John Kerry on US-China relations
Published 6 Nov 2014   Follow @SamRoggeveen

Last night President George W Bush's National Security Adviser, Stephen Hadley, presented the Lowy Institute with his vision of US-China relations, and just a day earlier, Secretary of State John Kerry delivered a speech on US-China relations at the Johns Hopkins School of Advanced International Studies (SAIS). With President Obama due to visit China next week for APEC, it's worth taking a look at a few extracts, beginning with the four goals of the US rebalance to the Asia Pacific:

First, the opportunity to create sustainable economic growth, which includes finalizing the Trans-Pacific Partnership. The TPP is not only a trade agreement, but also a strategic opportunity for the United States and other Pacific nations to come together, to bind together, so that we can all prosper together.

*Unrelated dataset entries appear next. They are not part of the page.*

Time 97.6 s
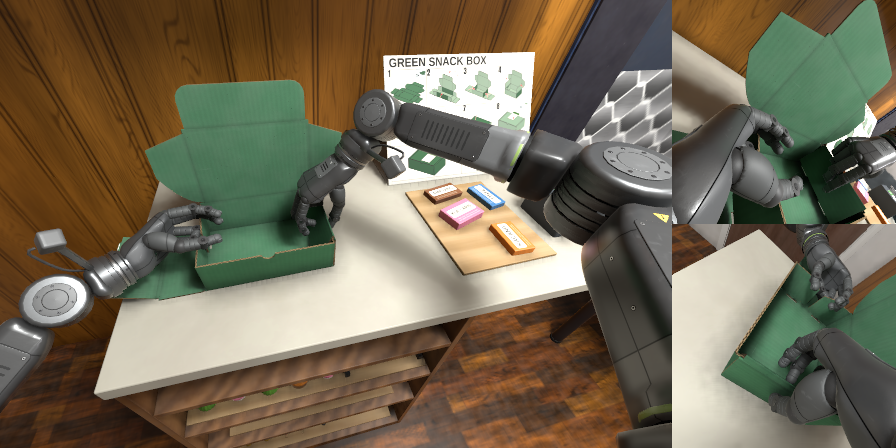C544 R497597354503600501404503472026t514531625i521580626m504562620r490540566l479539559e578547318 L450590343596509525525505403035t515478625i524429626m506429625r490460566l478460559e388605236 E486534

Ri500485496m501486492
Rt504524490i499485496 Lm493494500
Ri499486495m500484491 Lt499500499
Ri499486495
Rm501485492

Second, powering a clean energy revolution that will help us address climate change while simultaneously jumpstarting economies around the world. Third, reducing tensions and promoting regional cooperation by strengthening the institutions and reinforcing the norms that contribute to a rules-based, stable region. And fourth, empowering people throughout the Asia Pacific to live with dignity, security, and opportunity...

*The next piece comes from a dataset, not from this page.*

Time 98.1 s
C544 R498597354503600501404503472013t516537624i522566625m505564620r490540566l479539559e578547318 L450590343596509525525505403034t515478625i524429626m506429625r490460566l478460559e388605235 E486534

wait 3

...The goal of the rebalance is not a strategic initiative to affect one nation or push people in any direction. It is an inclusive invitation to join in this march towards prosperity, dignity, and stability for countries. I can reaffirm today that the Obama Administration is absolutely committed to seeing through all of these goals.

Two things to note: one is the strong re-assertion of the Administration's commitment to the rebalance. Why would that be necessary unless Kerry is getting signals that regional friends and allies are doubting America's commitment? The second point is that democracy does not appear in Kerry's list of four aims.

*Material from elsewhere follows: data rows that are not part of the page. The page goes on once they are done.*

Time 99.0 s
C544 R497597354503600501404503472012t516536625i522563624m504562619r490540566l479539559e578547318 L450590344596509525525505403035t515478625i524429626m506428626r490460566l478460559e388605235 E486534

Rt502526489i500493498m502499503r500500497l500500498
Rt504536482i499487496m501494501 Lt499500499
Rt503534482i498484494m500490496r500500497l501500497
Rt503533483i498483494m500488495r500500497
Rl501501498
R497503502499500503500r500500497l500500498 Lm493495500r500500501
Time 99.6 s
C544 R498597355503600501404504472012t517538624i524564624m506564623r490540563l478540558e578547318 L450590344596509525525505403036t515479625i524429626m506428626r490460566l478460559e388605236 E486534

On the US-China relationship itself:

(Chinese) Ambassador (to the US) Cui (Tiankai) spoke at SAIS about one year ago and he described the U.S.-China relationship as, quote, “the most important as well as the most sensitive, the most comprehensive as well as the most complex, and the most promising as well as the most challenging.” All of those attributes are true, but I would respectfully add one more to that list: The U.S.-China relationship is the most consequential in the world today, period, and it will do much to determine the shape of the 21st century.

And lastly, some Kissingerian reasoning from Kerry:

Our two nations face a genuine test of leadership. We have to make the right choices in both Washington and in Beijing. In many ways, the world we’re living in today is much more like 19th-century and 18th-century global diplomacy, the balance of power and different interests, than it is the bifurcated, bipolar world we lived in in the Cold War and much of the 20th century.